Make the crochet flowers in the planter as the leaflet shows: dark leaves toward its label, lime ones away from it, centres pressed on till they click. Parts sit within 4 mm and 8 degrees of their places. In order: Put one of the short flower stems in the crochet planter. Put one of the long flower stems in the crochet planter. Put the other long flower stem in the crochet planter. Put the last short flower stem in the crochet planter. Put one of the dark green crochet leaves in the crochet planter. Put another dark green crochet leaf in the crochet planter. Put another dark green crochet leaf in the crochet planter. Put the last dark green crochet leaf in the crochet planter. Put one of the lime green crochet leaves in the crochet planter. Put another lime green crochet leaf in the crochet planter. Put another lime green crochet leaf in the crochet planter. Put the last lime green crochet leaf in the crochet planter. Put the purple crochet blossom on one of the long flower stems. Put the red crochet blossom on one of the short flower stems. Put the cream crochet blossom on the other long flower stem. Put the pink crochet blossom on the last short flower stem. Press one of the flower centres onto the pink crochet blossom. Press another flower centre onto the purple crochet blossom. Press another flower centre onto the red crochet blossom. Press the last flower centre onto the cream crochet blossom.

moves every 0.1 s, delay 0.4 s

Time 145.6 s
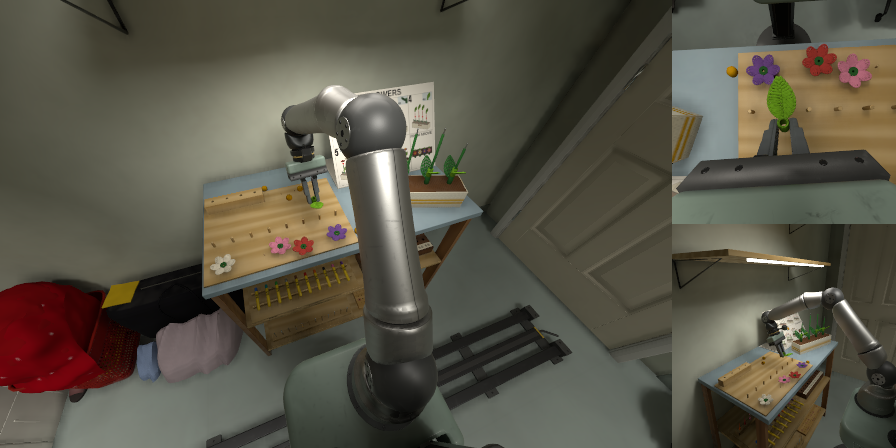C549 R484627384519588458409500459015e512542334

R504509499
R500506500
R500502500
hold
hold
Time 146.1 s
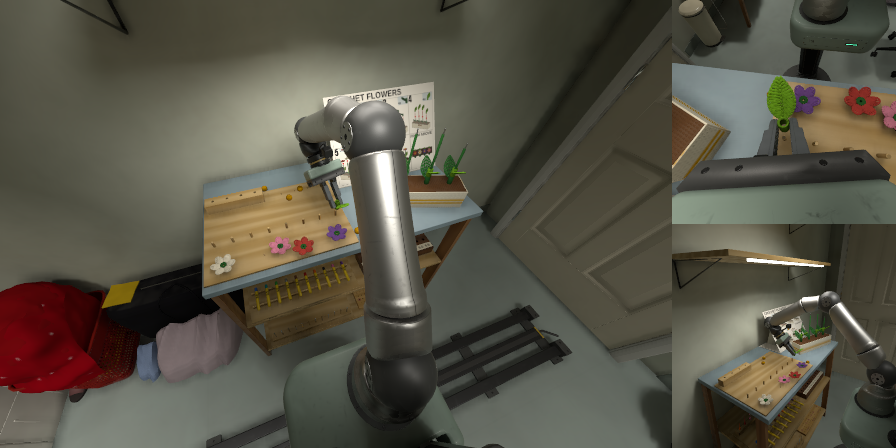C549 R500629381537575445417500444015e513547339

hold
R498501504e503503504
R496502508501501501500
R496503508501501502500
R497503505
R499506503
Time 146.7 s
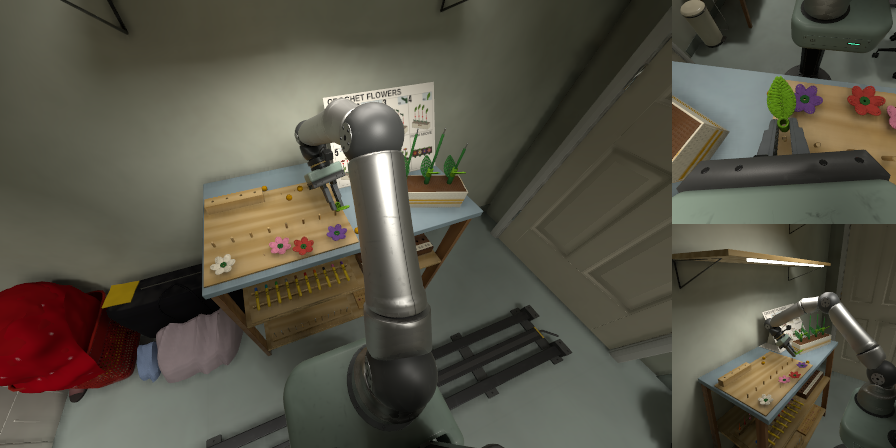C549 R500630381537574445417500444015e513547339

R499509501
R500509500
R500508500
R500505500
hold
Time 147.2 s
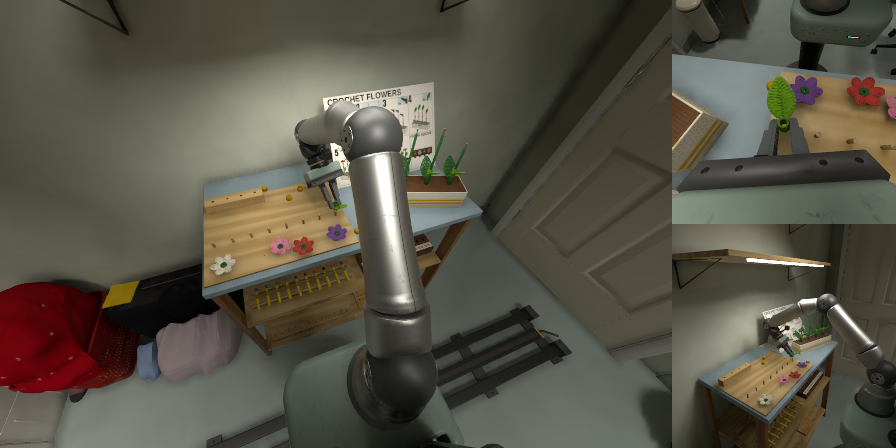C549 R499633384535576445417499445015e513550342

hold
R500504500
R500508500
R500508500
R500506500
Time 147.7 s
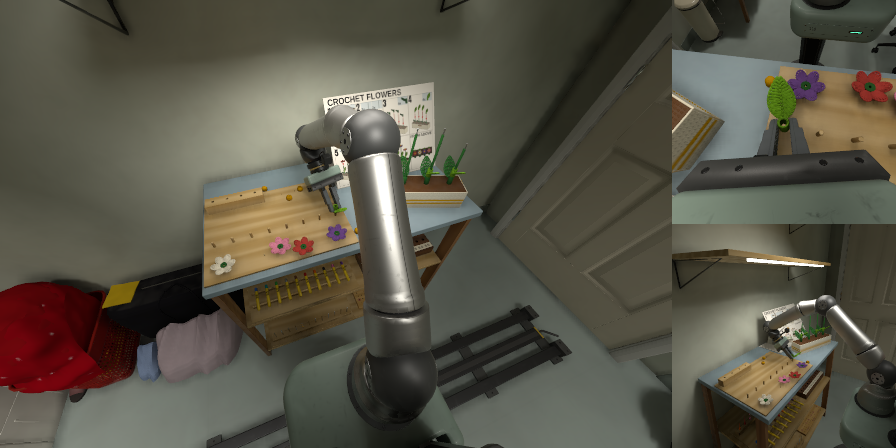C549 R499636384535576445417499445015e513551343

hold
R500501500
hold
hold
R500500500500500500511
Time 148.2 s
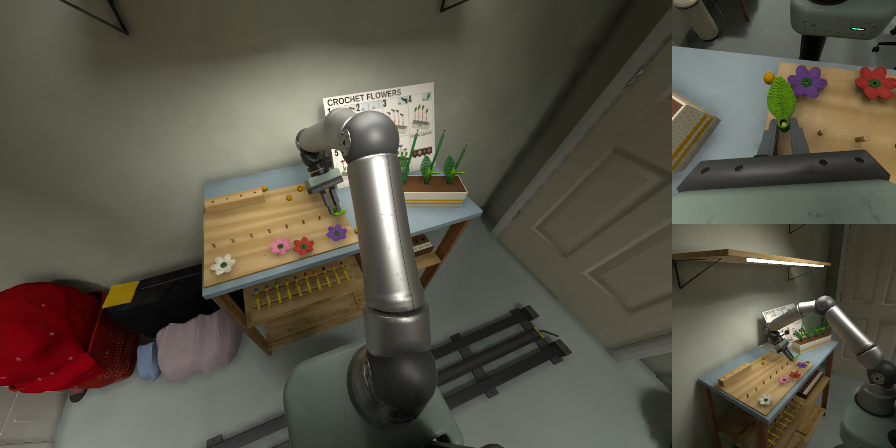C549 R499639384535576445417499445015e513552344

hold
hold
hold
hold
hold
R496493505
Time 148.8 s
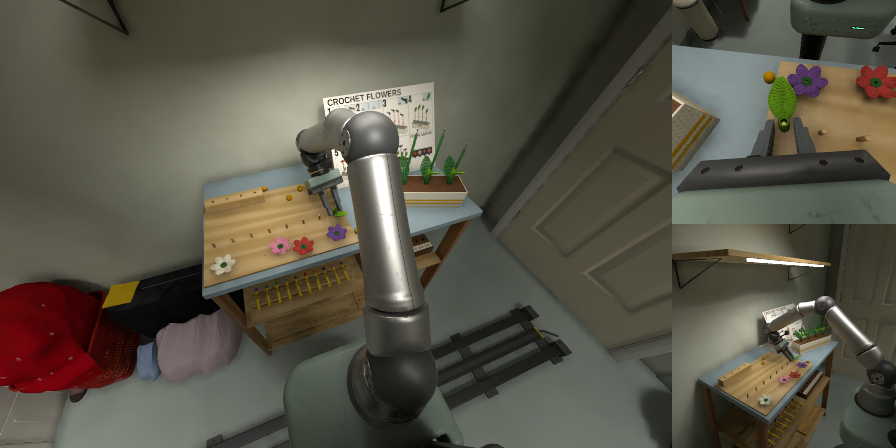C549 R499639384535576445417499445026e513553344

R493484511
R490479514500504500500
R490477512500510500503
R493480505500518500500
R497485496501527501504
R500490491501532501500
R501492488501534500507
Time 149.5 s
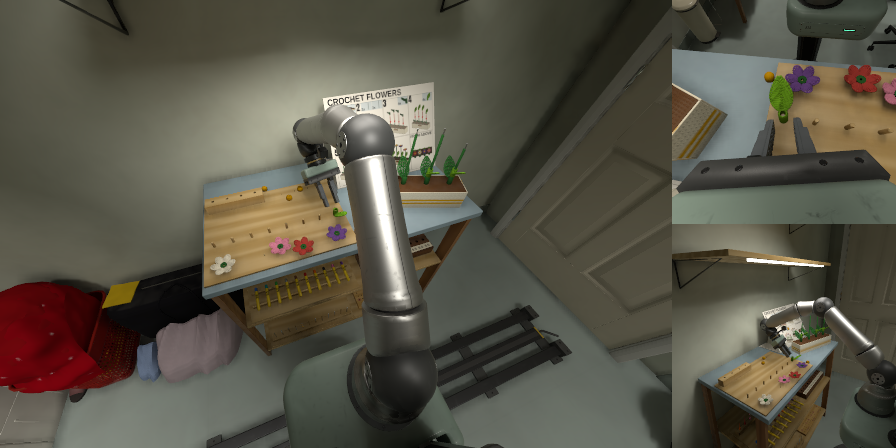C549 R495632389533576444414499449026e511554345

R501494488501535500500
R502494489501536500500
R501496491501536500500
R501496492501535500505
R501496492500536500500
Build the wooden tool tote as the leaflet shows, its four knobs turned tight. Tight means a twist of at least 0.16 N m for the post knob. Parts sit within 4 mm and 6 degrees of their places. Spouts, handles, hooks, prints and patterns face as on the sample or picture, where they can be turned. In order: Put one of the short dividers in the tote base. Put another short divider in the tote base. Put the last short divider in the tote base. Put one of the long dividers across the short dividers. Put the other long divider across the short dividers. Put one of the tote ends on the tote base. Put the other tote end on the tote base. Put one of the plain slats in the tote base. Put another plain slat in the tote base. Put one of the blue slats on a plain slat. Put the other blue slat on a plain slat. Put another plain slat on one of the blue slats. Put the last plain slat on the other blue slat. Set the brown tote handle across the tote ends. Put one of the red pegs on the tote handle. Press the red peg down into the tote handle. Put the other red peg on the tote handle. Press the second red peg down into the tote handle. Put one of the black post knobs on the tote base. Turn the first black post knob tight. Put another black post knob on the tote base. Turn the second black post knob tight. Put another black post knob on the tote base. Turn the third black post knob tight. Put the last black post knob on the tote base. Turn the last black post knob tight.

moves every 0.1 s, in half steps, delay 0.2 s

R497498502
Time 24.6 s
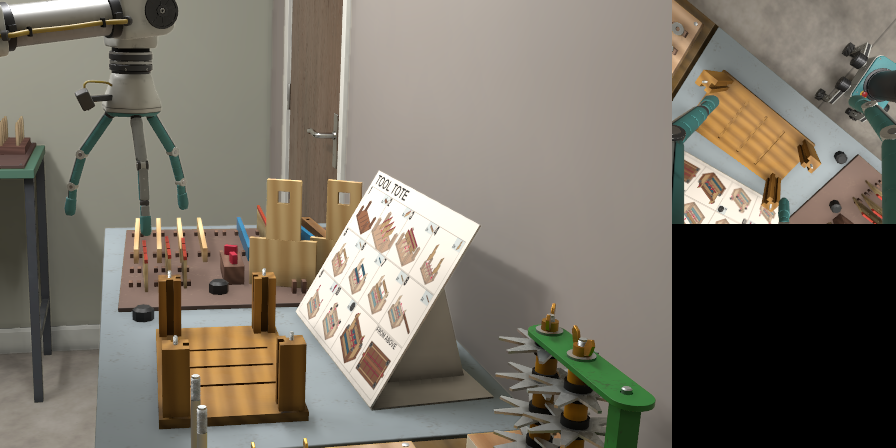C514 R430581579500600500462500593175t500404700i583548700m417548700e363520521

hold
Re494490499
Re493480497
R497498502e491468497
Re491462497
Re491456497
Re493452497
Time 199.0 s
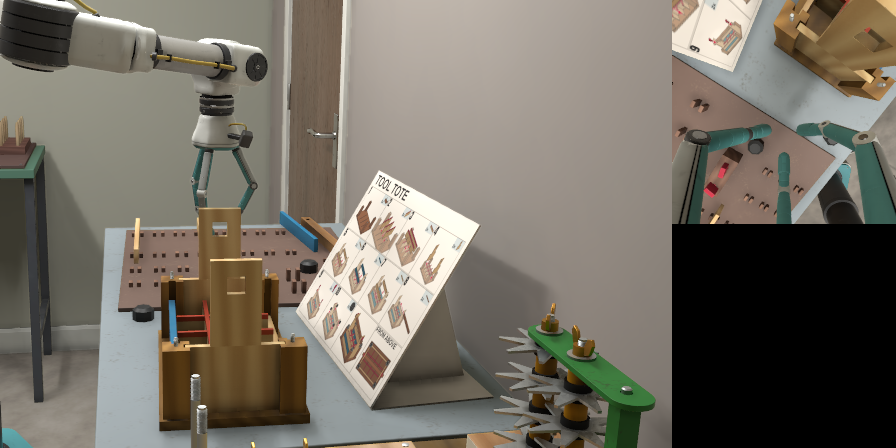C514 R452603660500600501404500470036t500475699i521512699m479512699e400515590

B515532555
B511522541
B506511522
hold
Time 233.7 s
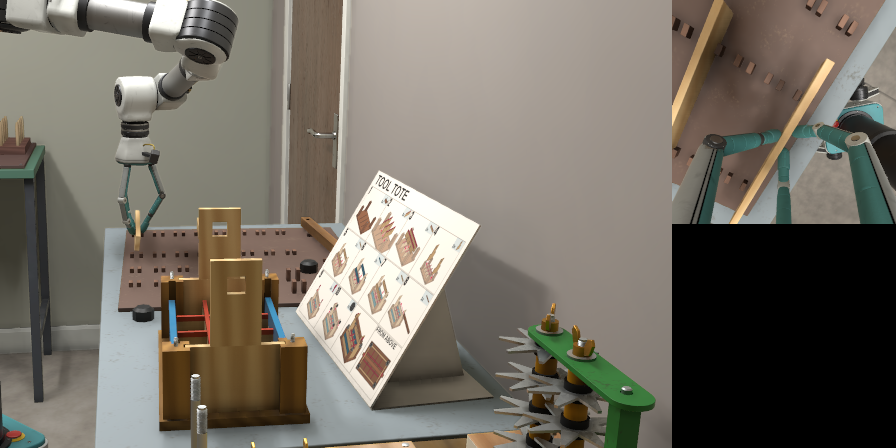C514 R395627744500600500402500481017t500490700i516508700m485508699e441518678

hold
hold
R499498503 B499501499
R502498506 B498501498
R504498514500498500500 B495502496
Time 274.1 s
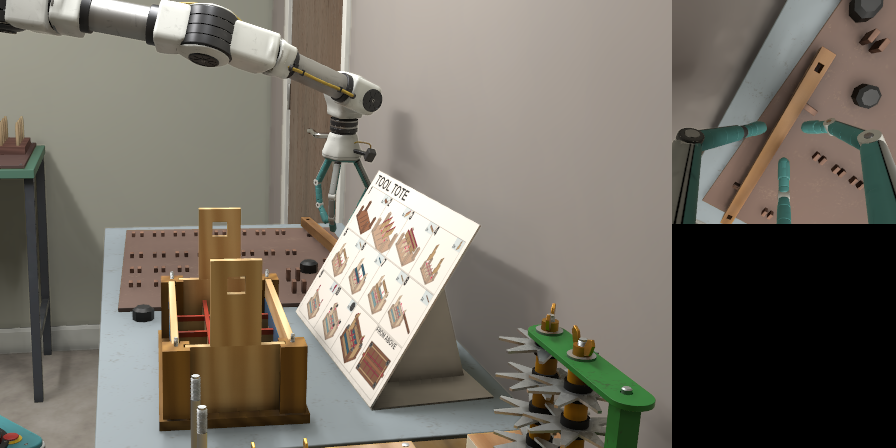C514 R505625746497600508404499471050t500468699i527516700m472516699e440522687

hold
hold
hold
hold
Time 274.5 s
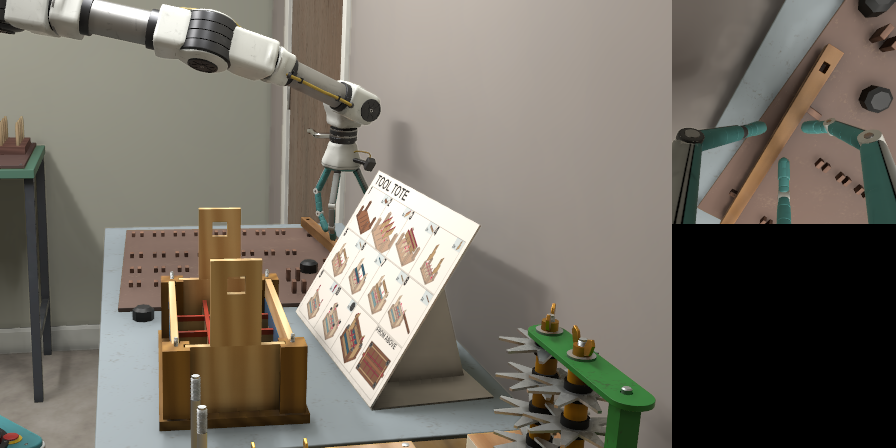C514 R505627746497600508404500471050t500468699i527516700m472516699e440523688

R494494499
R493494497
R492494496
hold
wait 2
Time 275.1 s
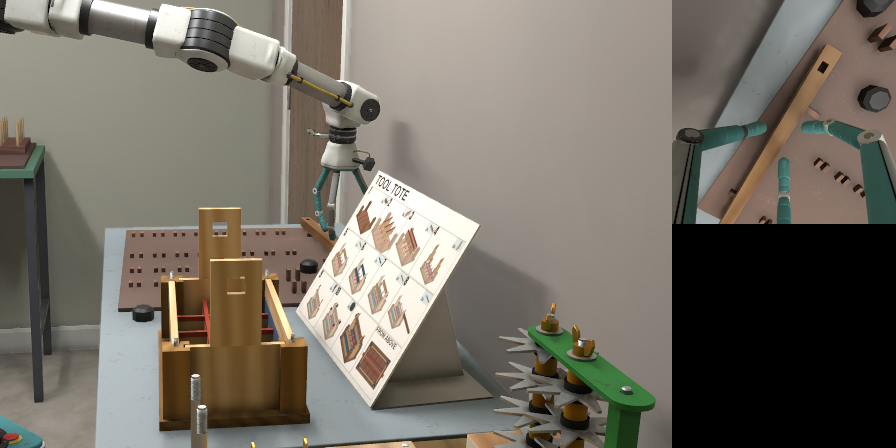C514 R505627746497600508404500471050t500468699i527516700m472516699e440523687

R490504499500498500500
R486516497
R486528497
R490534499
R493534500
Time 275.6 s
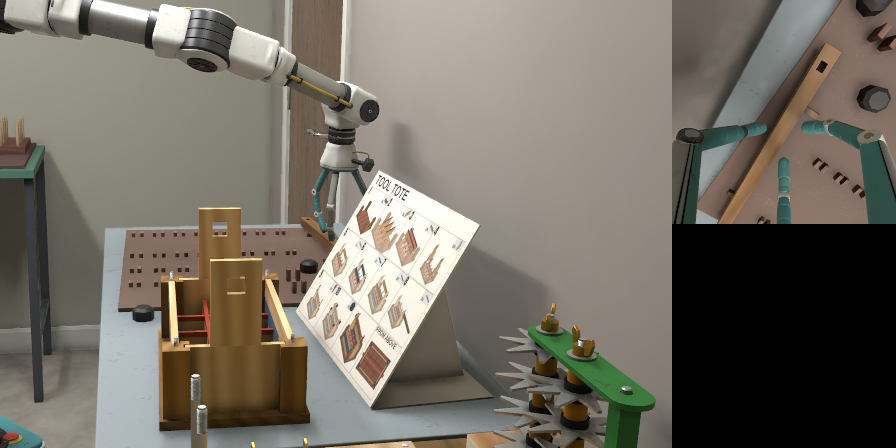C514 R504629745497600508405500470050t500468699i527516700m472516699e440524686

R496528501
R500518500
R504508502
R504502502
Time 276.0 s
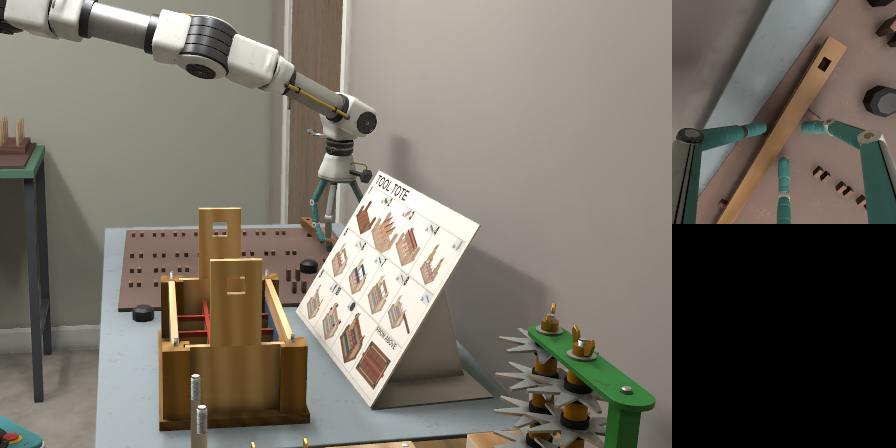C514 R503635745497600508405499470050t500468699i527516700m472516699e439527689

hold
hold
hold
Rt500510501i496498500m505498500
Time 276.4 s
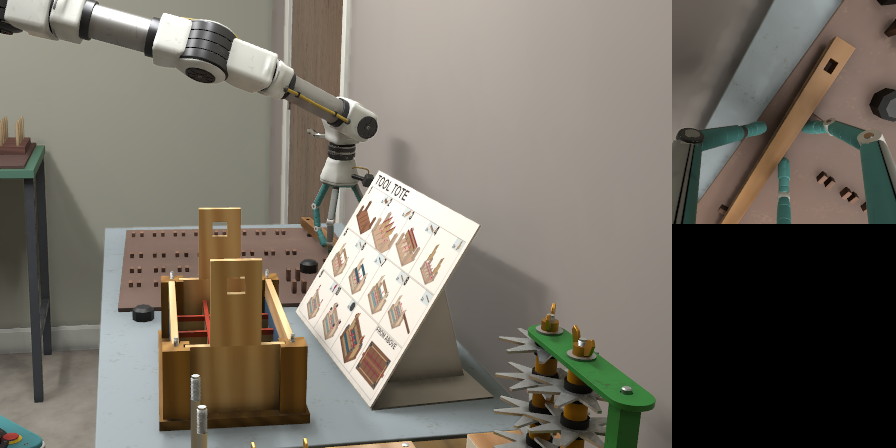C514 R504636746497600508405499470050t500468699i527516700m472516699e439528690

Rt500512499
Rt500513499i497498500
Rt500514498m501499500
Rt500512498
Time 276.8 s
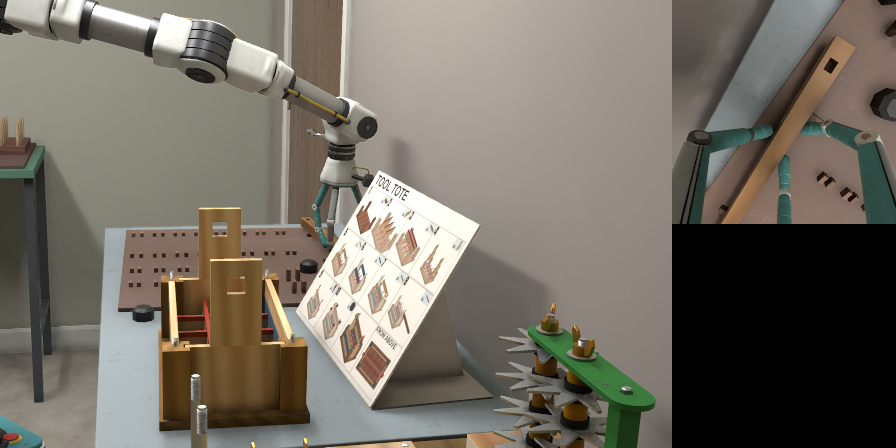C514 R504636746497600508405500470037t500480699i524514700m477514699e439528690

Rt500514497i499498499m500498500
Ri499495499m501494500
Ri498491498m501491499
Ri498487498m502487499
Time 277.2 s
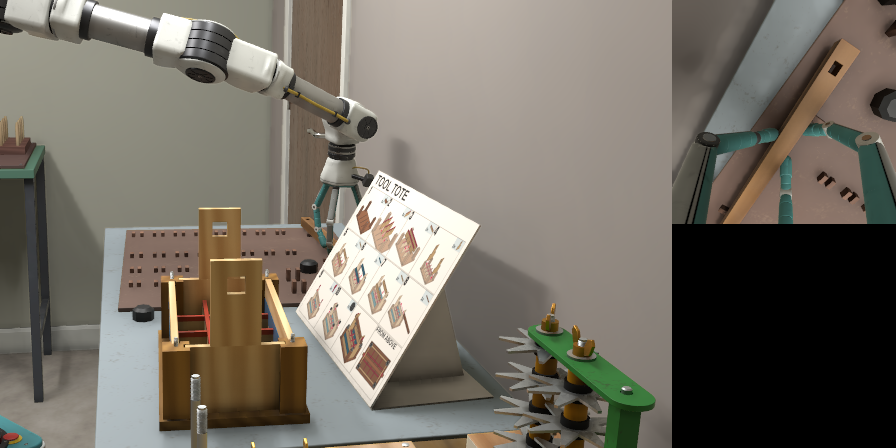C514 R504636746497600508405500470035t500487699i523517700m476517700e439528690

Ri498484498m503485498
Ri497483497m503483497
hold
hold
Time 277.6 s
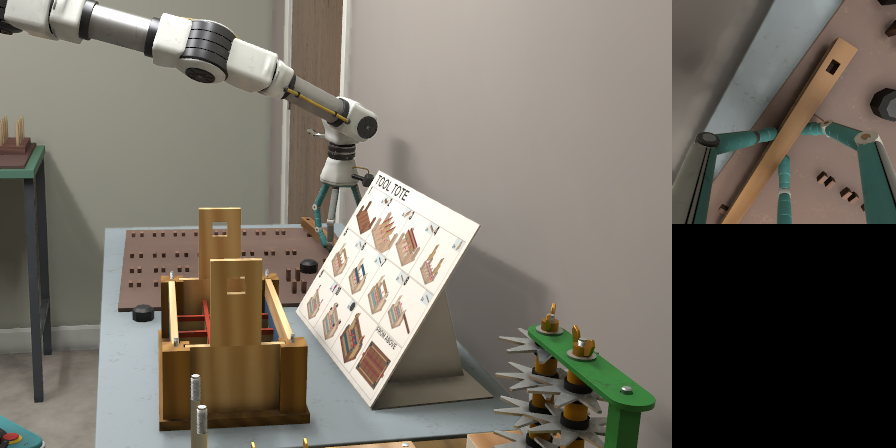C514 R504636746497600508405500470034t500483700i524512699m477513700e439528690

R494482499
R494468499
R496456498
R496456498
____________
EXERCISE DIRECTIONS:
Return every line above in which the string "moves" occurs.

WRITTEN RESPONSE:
moves every 0.1 s, delay 0.4 s
moves every 0.1 s, in half steps, delay 0.2 s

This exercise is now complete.